Dr. Gusella addressed other ways in which the new understanding of HD genetics might help in the search for treatments. One possibility would be to interfere with the characteristic of the CAG repeat that is seen as driving onset, he said. Another approach could involve the modifiers engaged in DNA maintenance and repair – by manipulating them with drugs, suppressing them, or by activating them.

Yet another way would be to block the somatic expansion of the huntingtin gene, Dr. Gusella continued. Researchers could also use the new techniques developed for manipulating DNA and perhaps even change the number of repeats. Also, huntingtin-lowering drugs (if and when they are developed) could be used in combination with as yet undiscovered modifiers, he said.

Would more genetic information be helpful?

In addition to the Dr.

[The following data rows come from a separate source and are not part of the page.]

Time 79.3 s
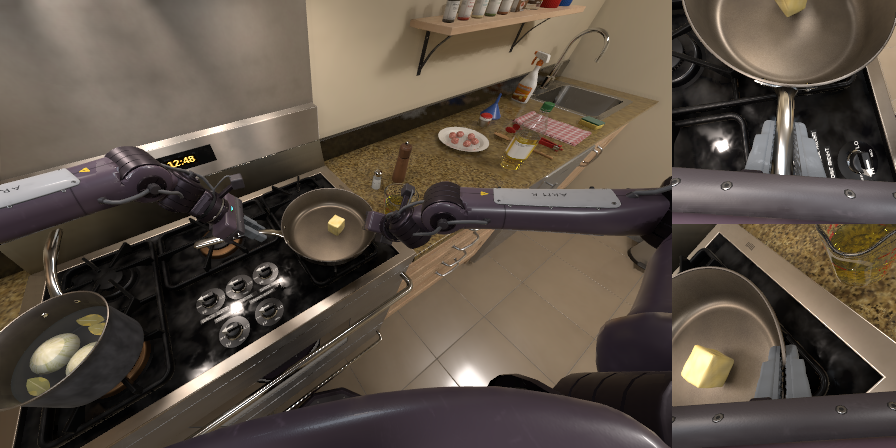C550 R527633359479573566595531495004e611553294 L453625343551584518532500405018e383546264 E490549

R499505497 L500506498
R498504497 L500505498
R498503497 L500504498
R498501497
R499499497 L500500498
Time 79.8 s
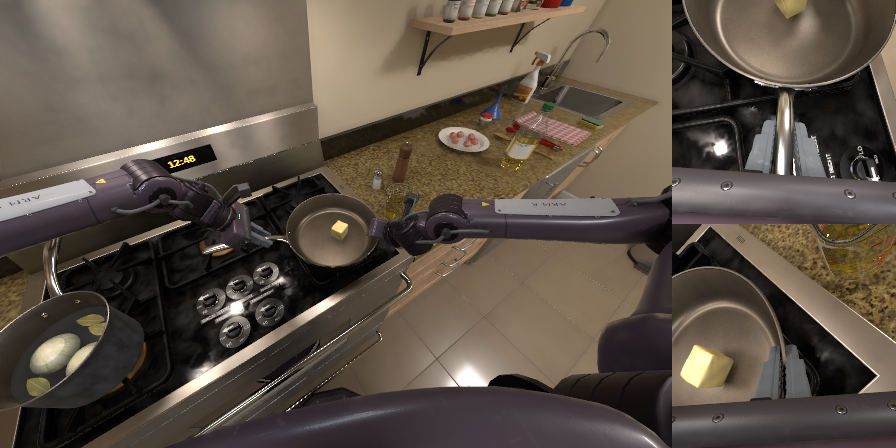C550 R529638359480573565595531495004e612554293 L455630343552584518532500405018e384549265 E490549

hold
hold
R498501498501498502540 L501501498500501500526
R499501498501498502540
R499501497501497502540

Gusella’s 2019 webinar – his first such presentation for HDSA – I’ve also watched talks at scientific conferences by him, his long-time collaborator Marcy MacDonald, Ph.D., and Jong-Min Lee, Ph.D. According to Dr. Gusella, Dr. Lee “in particular has helped drive these studies.”

People in the HD community often speculate as to what “triggers” the disease. The GeM-HD research provides a partial but important answer with its discovery of modifier genes and other genetic factors that influence the age of onset.

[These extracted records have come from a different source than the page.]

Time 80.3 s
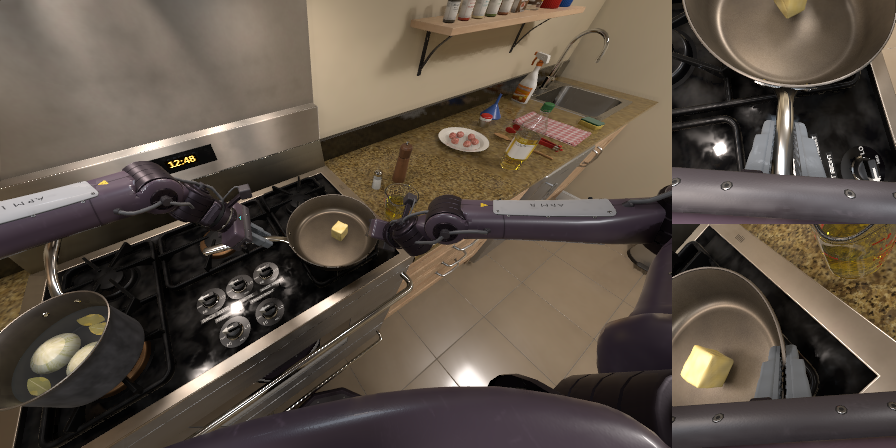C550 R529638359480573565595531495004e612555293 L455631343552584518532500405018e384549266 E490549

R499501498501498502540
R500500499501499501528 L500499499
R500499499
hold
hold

Dr. Jong-Min Lee at the 2015 HD Therapeutics Conference (photo by Gene Veritas)

For many years, I have speculated about my age of onset, almost always referencing my mother’s situation. However, as the GeM-HD research now shows, that is not very helpful because of the great variation in age of onset.

Thus, as I’ve watched the research progress, I have wondered: could one or more modifier genes inherited from my parents have acted to delay my HD onset well beyond my mother’s?

I’ve also thought about somatic expansion: perhaps my mother’s 40 CAG repeats expanded to a much higher number more quickly than mine. Perhaps the other genetic factors outlined by Dr. Gusella have had an impact.

For now, at least, I can’t be tested for the modifier genes or these other factors. As Dr. Gusella indicated, even if I could, it’s not clear how predictive they would be, nor how helpful such knowledge would be.

From 1995 to 2000, my family went through three CAG tests: my mother’s, mine, and our daughter’s. Luckily, our daughter tested negative in the womb, but my wife and I waited for three agonizing months to learn her status.

After those difficult experiences, would I really want to go through more tests? If I could know my genetics to a more precise level, including moment of onset and how the disease would develop, would I really want such information?

Because of the lack of an effective treatment, most at-risk untested individuals decline testing for the CAG count. As Gene Veritas – the person who wanted to know the “truth in his genes” – I’m an outlier.

However, I cannot predict my feelings about further genetic testing until actually facing that possibility. I would only know at the moment they became available.

HD in the vanguard, but still highly complex

A decision to get tested again and my feelings about it would also depend on the availability of effective treatments. With the potential success of the Roche drug and others, doctors and HD clinics are preparing for the likely boom in testing for the CAG mutation, as people seek to learn their status before taking a drug.

As Dr. Gusella pointed out, HD stands in the vanguard of the attempt to apply protein-lowering and other cutting-edge techniques because, unlike the other major neurological disorders, it is monogenetic: it has a single genetic cause.

The critical GeM-HD discoveries could perhaps bolster the effectiveness of these other approaches or even result in unique medicines.

However, the new genetic research also underscores another reality of HD. Despite its monogenetic status, it is complex and features subtle genetic nuances. Huge challenges remain in developing treatments.

For HD-impacted individuals and their families, in the near term much will remain a mystery.